The performance information shown represents past performance and is not a guarantee of future results. The investment return and principal value of your investment will fluctuate so that your shares, when redeemed, may be worth more or less than their original cost. Current performance may be lower or higher than the performance information shown. To obtain performance information current to the most recent month-end click here.
Environment
Looking back, the technology industry was not as adversely affected by the economic malaise as many had expected. One reason is that business spending on software proved to be fairly resilient, in part because so many software-driven business processes are mission critical. Also, many software licenses require ongoing maintenance payments, which generate valuable recurring revenue. This helped the Fund, which has had a large concentration in software companies for some time.
Other tech market elements ended somewhat stronger than expected as well.
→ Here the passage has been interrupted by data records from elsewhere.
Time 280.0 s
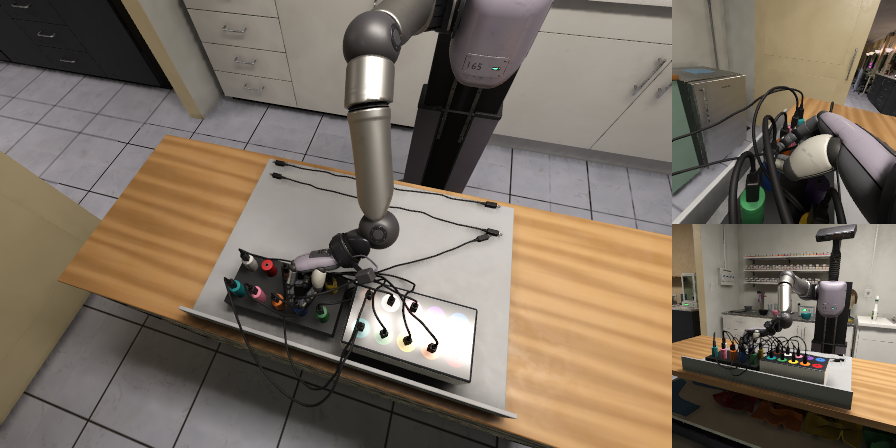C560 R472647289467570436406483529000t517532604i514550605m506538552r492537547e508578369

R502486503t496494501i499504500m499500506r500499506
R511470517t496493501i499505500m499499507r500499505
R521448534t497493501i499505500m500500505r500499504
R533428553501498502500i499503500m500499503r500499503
PC units worldwide were off 8% in 2009. Mobile phones units are estimated to have fallen a less-than-expected 5%. Overall IT spending was off somewhere in the neighborhood of 8% or 9%. Not good numbers, but not a cataclysmic decline.
Now that the economy is stabilizing, we expect companies will step up investments in technology. Among corporations, there is evidence of considerable pent up demand. On the consumer side, demand is firming for PCs and mobile phones. PC demand has shifted to emerging economies, where markets held up better economically than Europe and the United States and penetration rates remain low. The ongoing move to smart phones with greater functionality and features is fueling mobile phone sales and accelerating replacement cycles.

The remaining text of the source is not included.